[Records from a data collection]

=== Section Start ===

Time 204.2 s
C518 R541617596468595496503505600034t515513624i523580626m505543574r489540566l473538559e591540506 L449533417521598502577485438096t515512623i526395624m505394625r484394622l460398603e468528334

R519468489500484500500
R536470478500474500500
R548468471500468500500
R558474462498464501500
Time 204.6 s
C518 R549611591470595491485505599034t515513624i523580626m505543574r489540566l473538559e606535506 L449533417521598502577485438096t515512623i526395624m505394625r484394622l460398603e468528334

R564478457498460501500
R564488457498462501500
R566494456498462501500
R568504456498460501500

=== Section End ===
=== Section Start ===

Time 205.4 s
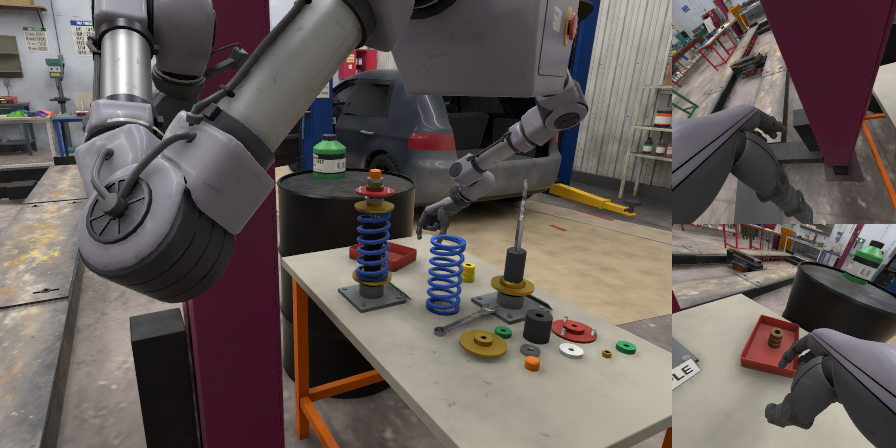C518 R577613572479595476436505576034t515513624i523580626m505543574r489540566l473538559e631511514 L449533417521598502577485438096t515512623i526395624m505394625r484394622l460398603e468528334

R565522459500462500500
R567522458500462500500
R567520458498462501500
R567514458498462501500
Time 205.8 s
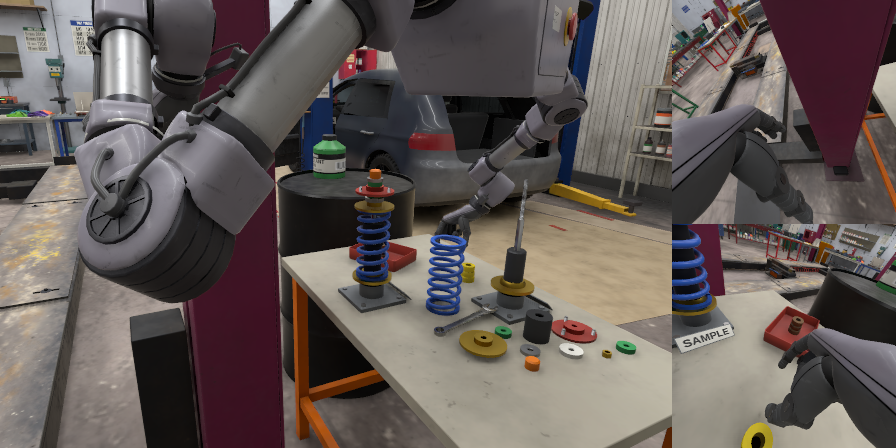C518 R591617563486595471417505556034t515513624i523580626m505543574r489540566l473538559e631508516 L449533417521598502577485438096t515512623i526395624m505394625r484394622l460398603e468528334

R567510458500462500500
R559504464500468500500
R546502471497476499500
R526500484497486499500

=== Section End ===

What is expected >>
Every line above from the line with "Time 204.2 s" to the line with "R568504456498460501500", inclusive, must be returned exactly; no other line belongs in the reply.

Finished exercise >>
Time 204.2 s
C518 R541617596468595496503505600034t515513624i523580626m505543574r489540566l473538559e591540506 L449533417521598502577485438096t515512623i526395624m505394625r484394622l460398603e468528334

R519468489500484500500
R536470478500474500500
R548468471500468500500
R558474462498464501500
Time 204.6 s
C518 R549611591470595491485505599034t515513624i523580626m505543574r489540566l473538559e606535506 L449533417521598502577485438096t515512623i526395624m505394625r484394622l460398603e468528334

R564478457498460501500
R564488457498462501500
R566494456498462501500
R568504456498460501500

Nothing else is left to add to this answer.